Encased in her cocoon of blankets Trish watched out the window through a small fluffy slit, she could barely see the top of Roman’s head on the sidewalk, but every so often she would catch a glimpse of him pacing nervously near the curb. She followed him as he finally jogged across the street and approached the alley, then lost him when he ducked into its shadows.
“Battle axe, x-ray, yankee, zulu this is little owl… come in,” she whispered into her walkie talkie.
“Little owl, I read you loud and clear… I see the target… contact me again when you have a visual of me.”
She waited nervously nibbling on her nails for him to reappear climbing up the steep fire escape. It was a four storey climb before she would be able to see him again and it was another three storeys before he’d reach their prize. Then as if they could smell him, a police car slowed by the alley and stopped just passed it with its lights flashing. She panicked for a moment fumbling with the walkie talkies button. “Five O, five O, five O,” she announced still not able to spot him. “Watch your back.”
“Ten four little owl… I can see them from here… I think I’m too high for them to notice me… hahahahaha… Whoa… Look at the size of that bastard… hahaha… I am going to keep moving.”

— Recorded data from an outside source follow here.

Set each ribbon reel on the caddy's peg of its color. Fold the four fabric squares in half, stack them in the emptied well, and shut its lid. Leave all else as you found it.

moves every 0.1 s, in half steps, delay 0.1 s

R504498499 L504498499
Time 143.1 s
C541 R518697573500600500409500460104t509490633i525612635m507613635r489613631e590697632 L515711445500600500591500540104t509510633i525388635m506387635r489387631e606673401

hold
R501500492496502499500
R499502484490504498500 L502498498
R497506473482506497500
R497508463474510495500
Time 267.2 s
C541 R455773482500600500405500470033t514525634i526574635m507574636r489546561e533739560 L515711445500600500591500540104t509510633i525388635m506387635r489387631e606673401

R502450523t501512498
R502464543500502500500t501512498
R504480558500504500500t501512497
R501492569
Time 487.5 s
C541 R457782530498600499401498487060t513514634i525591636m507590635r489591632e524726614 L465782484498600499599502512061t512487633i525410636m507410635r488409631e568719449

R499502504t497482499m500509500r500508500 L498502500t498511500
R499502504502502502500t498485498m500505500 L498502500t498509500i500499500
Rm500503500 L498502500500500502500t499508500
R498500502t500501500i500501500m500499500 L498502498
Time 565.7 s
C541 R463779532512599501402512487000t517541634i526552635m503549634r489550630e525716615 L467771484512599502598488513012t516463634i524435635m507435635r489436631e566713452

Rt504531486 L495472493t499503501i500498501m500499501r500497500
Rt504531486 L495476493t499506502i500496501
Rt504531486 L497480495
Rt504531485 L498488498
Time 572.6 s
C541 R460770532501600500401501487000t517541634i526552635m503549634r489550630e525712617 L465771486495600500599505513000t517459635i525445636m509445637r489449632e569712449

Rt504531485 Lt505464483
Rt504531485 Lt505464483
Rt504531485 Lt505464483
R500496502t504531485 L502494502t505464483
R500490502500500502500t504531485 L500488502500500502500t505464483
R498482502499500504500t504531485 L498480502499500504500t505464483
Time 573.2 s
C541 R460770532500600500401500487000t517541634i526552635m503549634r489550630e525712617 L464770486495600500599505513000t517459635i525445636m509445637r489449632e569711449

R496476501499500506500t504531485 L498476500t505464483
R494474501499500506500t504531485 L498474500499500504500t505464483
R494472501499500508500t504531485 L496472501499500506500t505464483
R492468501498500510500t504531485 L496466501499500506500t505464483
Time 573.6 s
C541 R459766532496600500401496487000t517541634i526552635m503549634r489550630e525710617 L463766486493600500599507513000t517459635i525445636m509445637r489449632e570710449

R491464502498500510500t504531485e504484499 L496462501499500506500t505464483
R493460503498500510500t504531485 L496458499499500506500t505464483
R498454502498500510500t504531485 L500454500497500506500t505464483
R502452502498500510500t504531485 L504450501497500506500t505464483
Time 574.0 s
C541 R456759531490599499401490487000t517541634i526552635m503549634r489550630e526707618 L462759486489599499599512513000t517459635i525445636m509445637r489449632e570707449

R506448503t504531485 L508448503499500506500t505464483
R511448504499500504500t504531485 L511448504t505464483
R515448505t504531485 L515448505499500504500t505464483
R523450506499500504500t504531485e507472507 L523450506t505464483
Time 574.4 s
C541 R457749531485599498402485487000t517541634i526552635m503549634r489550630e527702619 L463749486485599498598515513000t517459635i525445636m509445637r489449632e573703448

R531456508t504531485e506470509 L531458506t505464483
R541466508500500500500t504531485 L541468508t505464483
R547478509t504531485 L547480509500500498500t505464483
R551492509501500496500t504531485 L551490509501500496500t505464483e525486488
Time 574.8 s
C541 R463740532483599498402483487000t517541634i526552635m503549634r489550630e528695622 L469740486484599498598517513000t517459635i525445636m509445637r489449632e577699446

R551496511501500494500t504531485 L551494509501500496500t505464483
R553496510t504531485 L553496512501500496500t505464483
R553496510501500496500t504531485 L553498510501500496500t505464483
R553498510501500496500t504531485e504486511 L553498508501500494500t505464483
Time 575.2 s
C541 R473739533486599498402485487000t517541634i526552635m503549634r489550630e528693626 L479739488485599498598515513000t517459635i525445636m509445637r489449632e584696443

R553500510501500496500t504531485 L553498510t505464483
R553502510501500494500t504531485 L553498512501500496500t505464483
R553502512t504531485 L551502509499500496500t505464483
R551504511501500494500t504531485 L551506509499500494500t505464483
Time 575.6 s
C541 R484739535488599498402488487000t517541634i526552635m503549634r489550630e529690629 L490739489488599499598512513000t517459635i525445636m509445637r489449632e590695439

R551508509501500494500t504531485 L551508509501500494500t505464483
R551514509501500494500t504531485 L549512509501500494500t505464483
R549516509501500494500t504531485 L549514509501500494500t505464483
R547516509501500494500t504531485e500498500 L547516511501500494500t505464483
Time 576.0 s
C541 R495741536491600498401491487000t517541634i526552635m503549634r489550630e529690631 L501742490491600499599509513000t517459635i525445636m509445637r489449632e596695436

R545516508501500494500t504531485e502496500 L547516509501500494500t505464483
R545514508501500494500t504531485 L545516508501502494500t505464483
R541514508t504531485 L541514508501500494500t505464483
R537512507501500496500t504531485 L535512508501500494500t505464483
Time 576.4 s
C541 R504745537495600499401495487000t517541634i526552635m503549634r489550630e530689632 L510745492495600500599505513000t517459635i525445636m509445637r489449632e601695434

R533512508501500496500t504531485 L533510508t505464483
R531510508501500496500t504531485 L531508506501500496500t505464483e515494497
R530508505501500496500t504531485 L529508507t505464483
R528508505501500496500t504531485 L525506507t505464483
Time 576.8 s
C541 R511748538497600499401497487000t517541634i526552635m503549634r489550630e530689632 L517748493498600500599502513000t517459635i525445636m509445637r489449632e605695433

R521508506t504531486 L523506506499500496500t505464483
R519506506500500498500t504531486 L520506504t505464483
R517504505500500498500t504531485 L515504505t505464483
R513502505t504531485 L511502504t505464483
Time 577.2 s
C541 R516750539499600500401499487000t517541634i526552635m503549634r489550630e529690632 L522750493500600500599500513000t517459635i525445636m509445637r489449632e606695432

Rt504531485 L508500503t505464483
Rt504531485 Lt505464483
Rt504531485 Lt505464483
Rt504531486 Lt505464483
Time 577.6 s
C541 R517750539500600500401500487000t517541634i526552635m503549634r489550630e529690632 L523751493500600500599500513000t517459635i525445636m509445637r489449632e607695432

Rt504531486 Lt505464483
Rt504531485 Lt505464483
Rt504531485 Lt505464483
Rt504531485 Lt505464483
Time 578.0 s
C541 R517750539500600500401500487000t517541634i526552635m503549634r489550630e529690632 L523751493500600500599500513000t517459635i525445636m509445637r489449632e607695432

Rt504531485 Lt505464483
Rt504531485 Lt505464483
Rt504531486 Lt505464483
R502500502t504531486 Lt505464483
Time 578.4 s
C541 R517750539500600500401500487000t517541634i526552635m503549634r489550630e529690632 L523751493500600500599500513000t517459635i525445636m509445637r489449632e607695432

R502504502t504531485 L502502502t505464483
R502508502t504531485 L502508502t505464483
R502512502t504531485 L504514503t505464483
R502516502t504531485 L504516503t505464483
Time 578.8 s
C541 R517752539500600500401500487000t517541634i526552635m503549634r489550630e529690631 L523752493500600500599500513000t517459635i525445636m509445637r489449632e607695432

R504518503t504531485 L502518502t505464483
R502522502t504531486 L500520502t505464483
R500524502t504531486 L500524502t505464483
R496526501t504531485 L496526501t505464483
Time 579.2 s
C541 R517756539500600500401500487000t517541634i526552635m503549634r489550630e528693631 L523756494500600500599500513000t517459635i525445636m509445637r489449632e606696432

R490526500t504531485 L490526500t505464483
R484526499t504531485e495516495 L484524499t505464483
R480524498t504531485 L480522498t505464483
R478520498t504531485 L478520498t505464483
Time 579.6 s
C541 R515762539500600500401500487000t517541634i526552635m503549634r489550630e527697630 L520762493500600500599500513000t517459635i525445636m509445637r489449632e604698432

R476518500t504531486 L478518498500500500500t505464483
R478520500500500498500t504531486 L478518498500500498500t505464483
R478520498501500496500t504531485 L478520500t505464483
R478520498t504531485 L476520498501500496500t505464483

When he reemerged into her view she leaped up in excitement. “I have a visual,” she declared. “Three more levels and you’ll be there.”
“Oh shit… I think they see me,” he remarked hysterically, through the walkie talkies speaker.
Just below him two heavy set officers were now out of their car, pointing and angrily shouting up at him from the ground, before both dashing out of view and into the alleys cover.
“Roman, get the dress and get the hell outta there,” she screamed, watching him franticly scuttle up the fire escape and sprint across the buildings roof top and out of sight. Behind him one of the officers was in hot pursuit and struggled to claw his way up after him.
This was all far to much for Trish to grasp, she appeared deathly pale and visibly ill witnessing the unfolding events before her. Her eyes darted wildly as oceans of tears streamed down her face. She feverishly attempted to call him over and over again on her walkie talkie, quickly collapsing into utter mental despair. At one point she was frothing at the mouth like some rabid beast and growling as if she was a dog. In the mess of it all, one of the larger of the two officers could be seen quickly waddling back to his patrol car and speeding off up the street.
Meanwhile, the condos door slowly crept open.
“Dum Da Da Daaaaaaaa!” Roman announced as he stood arms spread by the door with a big goofy grin on his face.
“Roman, you made it… I thought you were arrested and I’d never see you again,” she cried hopping over to hug him.
“I hid in some air conditioner unit on the roof! That cop was right on top of me, then I think he got another call…”
“Did you get the dress?” She asked through a devilish grin.
“Yeah— the funny thing about that was, we were chasing the peacock’s tail… “
“What do you mean?”
“That dress… It was just a stupid white plastic bag!”